Della hugged the towel tightly around her. "And?"
"And your father has asked for you to come home."
"I see." She moved past him to stand between the sink and the commode.
"Is that all you have to say?" It occurred to him that her brother had said those very same two words twice in their short conversation.
"Yep." Della reached for a bottle of pink lotion that sat on a glass tray on the back of the commode. She calmly poured a dollop into the palm of her hand and lifted one long, elegant leg to rest on the lowered lid. She bent forward and began to calmly apply the lotion.
"I know you don't hold much affection for her, but she's dying. Can't you muster the tiniest bit of grief?"
"Nope." She lowered the one leg, lifted the other, and slathered it with the fragrant pink lotion as well.
Perry ran his hand through his hair. Maybe this news on top of her mother's unexpected appearance was simply too much for her. "Darling, we have to call the airline – no, we'll call Byron and have him fly us."

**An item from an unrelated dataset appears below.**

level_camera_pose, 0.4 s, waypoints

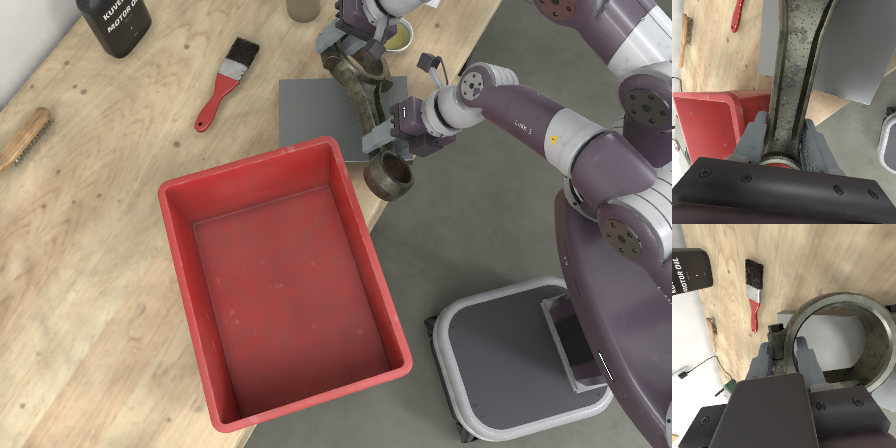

"Where do you get this 'we' stuff? She's my grandmother and I'm not going anywhere. Not until tomorrow, that is, when we head to the lake for two glorious weeks." Her hands were now rubbing the lotion up and down her arms unhurriedly.
He grasped her slippery lotion-covered upper arms and shook her gently. "Della, look at me."
Her eyes were large and surprised when she did as bidden. "What's your problem?"
"At this moment my problem is you. Your grandmother is dying and your father has asked for you. They may not be your favorite people in the world, but they are your family and they are reaching out to you. You're going if I have to drag you all the way by your hair."
"I'll be screaming the whole time," she warned, her posture stiff and defiant. "We have far too much to do, and I'm not happy about giving up a single day of our vacation."
"Scream all you want. We are going."
She dropped the towel from her body and turned her back on him. "Get out of my bathroom. I have to finish dressing."